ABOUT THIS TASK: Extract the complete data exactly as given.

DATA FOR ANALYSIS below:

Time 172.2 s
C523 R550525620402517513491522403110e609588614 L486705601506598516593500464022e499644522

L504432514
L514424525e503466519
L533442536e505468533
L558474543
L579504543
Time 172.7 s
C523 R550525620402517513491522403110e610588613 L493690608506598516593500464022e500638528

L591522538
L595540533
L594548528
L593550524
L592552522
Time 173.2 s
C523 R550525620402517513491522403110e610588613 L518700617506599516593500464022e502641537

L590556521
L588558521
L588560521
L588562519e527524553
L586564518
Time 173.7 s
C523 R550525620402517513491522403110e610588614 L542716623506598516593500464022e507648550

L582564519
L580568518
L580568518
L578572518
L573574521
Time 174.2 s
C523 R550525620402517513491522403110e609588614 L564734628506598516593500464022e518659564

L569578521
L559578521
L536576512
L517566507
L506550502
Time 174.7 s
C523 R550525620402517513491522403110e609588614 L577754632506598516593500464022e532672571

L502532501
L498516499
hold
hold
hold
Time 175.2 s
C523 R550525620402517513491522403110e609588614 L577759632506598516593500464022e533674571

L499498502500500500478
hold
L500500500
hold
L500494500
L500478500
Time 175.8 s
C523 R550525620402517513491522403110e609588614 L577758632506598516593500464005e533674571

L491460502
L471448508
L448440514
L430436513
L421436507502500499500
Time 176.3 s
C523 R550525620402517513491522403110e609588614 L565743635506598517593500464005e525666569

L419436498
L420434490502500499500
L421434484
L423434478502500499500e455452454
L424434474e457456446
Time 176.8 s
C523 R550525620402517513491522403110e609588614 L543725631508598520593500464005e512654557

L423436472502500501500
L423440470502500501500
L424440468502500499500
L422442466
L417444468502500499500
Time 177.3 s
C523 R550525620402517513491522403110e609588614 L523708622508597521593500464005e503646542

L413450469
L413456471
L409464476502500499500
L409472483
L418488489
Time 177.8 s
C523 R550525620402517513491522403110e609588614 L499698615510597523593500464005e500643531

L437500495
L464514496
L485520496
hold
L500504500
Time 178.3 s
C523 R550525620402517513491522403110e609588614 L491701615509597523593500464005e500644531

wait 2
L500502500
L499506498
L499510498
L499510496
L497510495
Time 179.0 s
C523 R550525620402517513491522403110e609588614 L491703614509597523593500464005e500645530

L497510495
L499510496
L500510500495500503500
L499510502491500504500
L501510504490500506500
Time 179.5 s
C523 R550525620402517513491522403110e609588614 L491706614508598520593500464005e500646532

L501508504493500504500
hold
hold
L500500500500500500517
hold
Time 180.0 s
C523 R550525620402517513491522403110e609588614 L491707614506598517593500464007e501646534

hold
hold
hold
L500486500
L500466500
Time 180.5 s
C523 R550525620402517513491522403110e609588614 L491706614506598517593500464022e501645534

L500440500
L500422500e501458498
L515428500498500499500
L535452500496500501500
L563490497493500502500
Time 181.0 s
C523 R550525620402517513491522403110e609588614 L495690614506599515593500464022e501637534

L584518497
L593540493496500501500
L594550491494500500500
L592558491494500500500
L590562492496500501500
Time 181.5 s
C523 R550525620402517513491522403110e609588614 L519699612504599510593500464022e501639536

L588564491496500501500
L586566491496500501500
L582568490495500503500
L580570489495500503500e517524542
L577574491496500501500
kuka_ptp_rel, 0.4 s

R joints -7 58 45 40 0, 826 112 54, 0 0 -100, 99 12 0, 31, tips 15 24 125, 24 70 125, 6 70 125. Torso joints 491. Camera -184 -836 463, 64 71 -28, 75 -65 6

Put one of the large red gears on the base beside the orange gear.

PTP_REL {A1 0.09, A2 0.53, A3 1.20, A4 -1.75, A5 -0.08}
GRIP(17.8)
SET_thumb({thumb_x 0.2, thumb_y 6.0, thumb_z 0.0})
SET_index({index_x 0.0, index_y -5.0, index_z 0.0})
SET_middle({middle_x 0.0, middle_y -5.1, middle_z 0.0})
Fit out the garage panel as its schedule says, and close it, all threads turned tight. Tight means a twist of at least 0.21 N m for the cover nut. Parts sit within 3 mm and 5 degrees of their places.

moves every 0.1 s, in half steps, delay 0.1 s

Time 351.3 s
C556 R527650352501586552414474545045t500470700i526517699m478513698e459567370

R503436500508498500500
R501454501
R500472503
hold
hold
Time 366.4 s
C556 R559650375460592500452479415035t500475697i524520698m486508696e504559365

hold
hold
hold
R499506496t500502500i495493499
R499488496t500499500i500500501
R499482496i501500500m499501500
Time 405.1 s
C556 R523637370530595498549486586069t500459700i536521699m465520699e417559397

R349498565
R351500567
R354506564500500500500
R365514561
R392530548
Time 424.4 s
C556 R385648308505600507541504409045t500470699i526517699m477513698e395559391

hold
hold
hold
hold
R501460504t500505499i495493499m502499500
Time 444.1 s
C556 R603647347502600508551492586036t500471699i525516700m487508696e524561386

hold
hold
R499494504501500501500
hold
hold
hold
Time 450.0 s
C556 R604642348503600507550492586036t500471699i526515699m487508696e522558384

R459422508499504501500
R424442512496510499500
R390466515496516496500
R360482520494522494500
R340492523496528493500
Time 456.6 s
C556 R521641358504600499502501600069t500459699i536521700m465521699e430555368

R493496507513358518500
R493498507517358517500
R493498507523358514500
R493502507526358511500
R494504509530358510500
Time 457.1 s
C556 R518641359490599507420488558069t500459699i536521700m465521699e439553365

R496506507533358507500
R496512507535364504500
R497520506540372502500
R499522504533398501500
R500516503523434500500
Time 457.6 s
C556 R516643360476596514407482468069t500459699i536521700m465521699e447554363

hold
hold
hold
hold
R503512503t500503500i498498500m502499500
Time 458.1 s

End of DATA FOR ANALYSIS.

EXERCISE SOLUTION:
Time 172.2 s
C523 R550525620402517513491522403110e609588614 L486705601506598516593500464022e499644522

L504432514
L514424525e503466519
L533442536e505468533
L558474543
L579504543
Time 172.7 s
C523 R550525620402517513491522403110e610588613 L493690608506598516593500464022e500638528

L591522538
L595540533
L594548528
L593550524
L592552522
Time 173.2 s
C523 R550525620402517513491522403110e610588613 L518700617506599516593500464022e502641537

L590556521
L588558521
L588560521
L588562519e527524553
L586564518
Time 173.7 s
C523 R550525620402517513491522403110e610588614 L542716623506598516593500464022e507648550

L582564519
L580568518
L580568518
L578572518
L573574521
Time 174.2 s
C523 R550525620402517513491522403110e609588614 L564734628506598516593500464022e518659564

L569578521
L559578521
L536576512
L517566507
L506550502
Time 174.7 s
C523 R550525620402517513491522403110e609588614 L577754632506598516593500464022e532672571

L502532501
L498516499
hold
hold
hold
Time 175.2 s
C523 R550525620402517513491522403110e609588614 L577759632506598516593500464022e533674571

L499498502500500500478
hold
L500500500
hold
L500494500
L500478500
Time 175.8 s
C523 R550525620402517513491522403110e609588614 L577758632506598516593500464005e533674571

L491460502
L471448508
L448440514
L430436513
L421436507502500499500
Time 176.3 s
C523 R550525620402517513491522403110e609588614 L565743635506598517593500464005e525666569

L419436498
L420434490502500499500
L421434484
L423434478502500499500e455452454
L424434474e457456446
Time 176.8 s
C523 R550525620402517513491522403110e609588614 L543725631508598520593500464005e512654557

L423436472502500501500
L423440470502500501500
L424440468502500499500
L422442466
L417444468502500499500
Time 177.3 s
C523 R550525620402517513491522403110e609588614 L523708622508597521593500464005e503646542

L413450469
L413456471
L409464476502500499500
L409472483
L418488489
Time 177.8 s
C523 R550525620402517513491522403110e609588614 L499698615510597523593500464005e500643531

L437500495
L464514496
L485520496
hold
L500504500
Time 178.3 s
C523 R550525620402517513491522403110e609588614 L491701615509597523593500464005e500644531

wait 2
L500502500
L499506498
L499510498
L499510496
L497510495
Time 179.0 s
C523 R550525620402517513491522403110e609588614 L491703614509597523593500464005e500645530

L497510495
L499510496
L500510500495500503500
L499510502491500504500
L501510504490500506500
Time 179.5 s
C523 R550525620402517513491522403110e609588614 L491706614508598520593500464005e500646532

L501508504493500504500
hold
hold
L500500500500500500517
hold
Time 180.0 s
C523 R550525620402517513491522403110e609588614 L491707614506598517593500464007e501646534

hold
hold
hold
L500486500
L500466500
Time 180.5 s
C523 R550525620402517513491522403110e609588614 L491706614506598517593500464022e501645534

L500440500
L500422500e501458498
L515428500498500499500
L535452500496500501500
L563490497493500502500
Time 181.0 s
C523 R550525620402517513491522403110e609588614 L495690614506599515593500464022e501637534

L584518497
L593540493496500501500
L594550491494500500500
L592558491494500500500
L590562492496500501500
Time 181.5 s
C523 R550525620402517513491522403110e609588614 L519699612504599510593500464022e501639536

L588564491496500501500
L586566491496500501500
L582568490495500503500
L580570489495500503500e517524542
L577574491496500501500
kuka_ptp_rel, 0.4 s

R joints -7 58 45 40 0, 826 112 54, 0 0 -100, 99 12 0, 31, tips 15 24 125, 24 70 125, 6 70 125. Torso joints 491. Camera -184 -836 463, 64 71 -28, 75 -65 6

Put one of the large red gears on the base beside the orange gear.

PTP_REL {A1 0.09, A2 0.53, A3 1.20, A4 -1.75, A5 -0.08}
GRIP(17.8)
SET_thumb({thumb_x 0.2, thumb_y 6.0, thumb_z 0.0})
SET_index({index_x 0.0, index_y -5.0, index_z 0.0})
SET_middle({middle_x 0.0, middle_y -5.1, middle_z 0.0})
Fit out the garage panel as its schedule says, and close it, all threads turned tight. Tight means a twist of at least 0.21 N m for the cover nut. Parts sit within 3 mm and 5 degrees of their places.

moves every 0.1 s, in half steps, delay 0.1 s

Time 351.3 s
C556 R527650352501586552414474545045t500470700i526517699m478513698e459567370

R503436500508498500500
R501454501
R500472503
hold
hold
Time 366.4 s
C556 R559650375460592500452479415035t500475697i524520698m486508696e504559365

hold
hold
hold
R499506496t500502500i495493499
R499488496t500499500i500500501
R499482496i501500500m499501500
Time 405.1 s
C556 R523637370530595498549486586069t500459700i536521699m465520699e417559397

R349498565
R351500567
R354506564500500500500
R365514561
R392530548
Time 424.4 s
C556 R385648308505600507541504409045t500470699i526517699m477513698e395559391

hold
hold
hold
hold
R501460504t500505499i495493499m502499500
Time 444.1 s
C556 R603647347502600508551492586036t500471699i525516700m487508696e524561386

hold
hold
R499494504501500501500
hold
hold
hold
Time 450.0 s
C556 R604642348503600507550492586036t500471699i526515699m487508696e522558384

R459422508499504501500
R424442512496510499500
R390466515496516496500
R360482520494522494500
R340492523496528493500
Time 456.6 s
C556 R521641358504600499502501600069t500459699i536521700m465521699e430555368

R493496507513358518500
R493498507517358517500
R493498507523358514500
R493502507526358511500
R494504509530358510500
Time 457.1 s
C556 R518641359490599507420488558069t500459699i536521700m465521699e439553365

R496506507533358507500
R496512507535364504500
R497520506540372502500
R499522504533398501500
R500516503523434500500
Time 457.6 s
C556 R516643360476596514407482468069t500459699i536521700m465521699e447554363

hold
hold
hold
hold
R503512503t500503500i498498500m502499500
Time 458.1 s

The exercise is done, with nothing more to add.